The three issuers listing “real estate” as their industry group are linked to Kushner personally. For Chatham Hill Holdings LLC, Kushner disclosed his position as a “key person” on his personal financial disclosure, and he appears on the SEC filing as a “managing member of the issuer’s managing member.” For Cadre Astoria LLC, Kushner disclosed his position as a “non-member manager” of a managing member, K Astoria LLC, on his personal financial disclosure, where he also disclosed K Astoria as an asset and source of income. Lastly, for Ditmar Blvd I LLC, Kushner himself is listed as the “sole member of the manager” on the SEC filing. Ditmar Blvd I does not appear on his personal financial disclosure, but the SEC form is from 2015, so Ditmar Blvd I may not have been subject to disclosure.
According to his personal financial disclosure, Kushner appears to have stepped away from his formal roles in both Chatham Hill Holdings LLC and K Astoria, LLC, in January 2017. However, it is unknown whether he also stepped away from his role in Ditmar given it did not appear on his personal financial disclosure in the first place.
Though Kushner’s involvement with Cadre may be in flux or include unknown layers, the graphic below depicts CREW’s assessment of how Kushner’s involvement is likely structured, drawing on several sources. It also shows the investments that Cadre has brokered according to SEC filings. Real estate investments are yellow, while private equity funds are green. Each double-arrow represents a Cadre-brokered investment, where Cadre may have some type of financial position.
In total, Cadre’s SEC disclosures show that the firm earned more than $4.5 million in commissions from brokering these offerings. Over $900,000 of those commissions were earned after Jared Kushner’s January 22 appointment as White House senior advisor and assistant to the president, all from investments in private equity funds. A portion of these commissions presumably flow through this chain of private entities as income to Kushner, but due to the limited information about Cadre on his personal financial disclosure, the origins and amount of income is unknown. Not only has Kushner profited through his Cadre ownership by way of commissions that flow up through BFPS Ventures LLC, but there may be additional conflicts (and profits) attributed to him if Cadre has an investment interest in these funds. To the extent that any income in excess of $201 flowed from these entities through Cadre, or from Cadre itself, to Kushner during the reporting period, these entities likely should have been disclosed as sources of income on Kushner’s personal financial disclosure. Neither Cadre nor any of the issuers for which it brokered these private offerings were disclosed as assets or sources of income on Kushner’s personal financial disclosure, and without divestment of Cadre, the conflict and undisclosed income continue to exist.

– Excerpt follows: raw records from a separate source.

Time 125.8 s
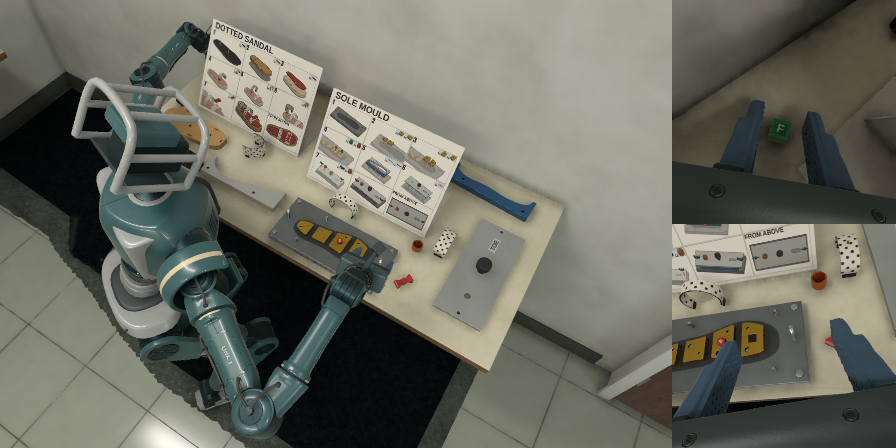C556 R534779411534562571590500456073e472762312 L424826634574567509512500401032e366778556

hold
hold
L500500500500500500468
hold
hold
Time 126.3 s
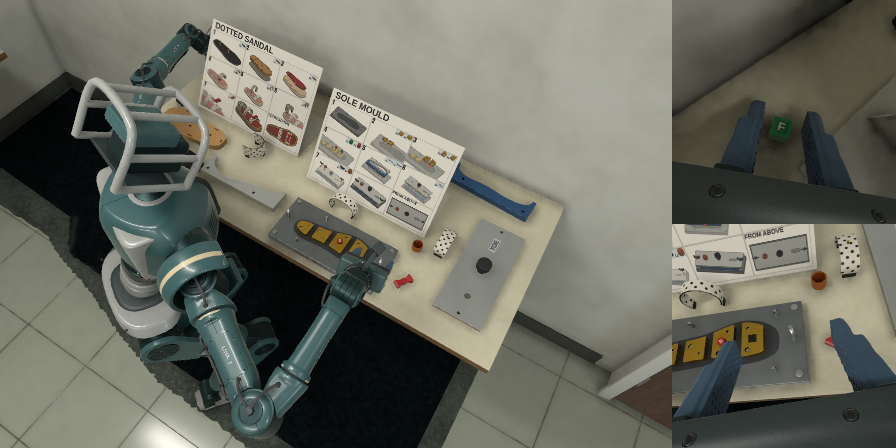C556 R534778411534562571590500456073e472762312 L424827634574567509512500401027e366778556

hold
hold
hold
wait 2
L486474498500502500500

Though Kushner has reportedly reduced his share of the company, the value of the company has shot up since he assumed his White House role. Following a third round of investing announced last month in which Cadre raised an additional $65 million, the company is now valued at $800 million.
Kushner’s understanding of the potential conflicts of interest at stake here is demonstrated by his decision to let go of his interests in Thrive, a venture capital firm that invests in technology and e-commerce companies, and in a different real estate technology firm, WiredScore, creating a stark contrast with his inexplicable decision to retain his stake in Cadre. Kushner’s failure to disclose Cadre’s structure and assets further obscures possible conflicts of interest in a way that is distinct from the way he disclosed other interests on his personal financial disclosure. Additionally, involvement with Cadre may require Kushner to recuse himself from any policy matters related to internet commerce and technology. While a Kushner representative has said his Cadre ownership will be described in a forthcoming amendment to his disclosure, this does not go far enough. In order to avoid conflicts of interest, Kushner must divest from Cadre.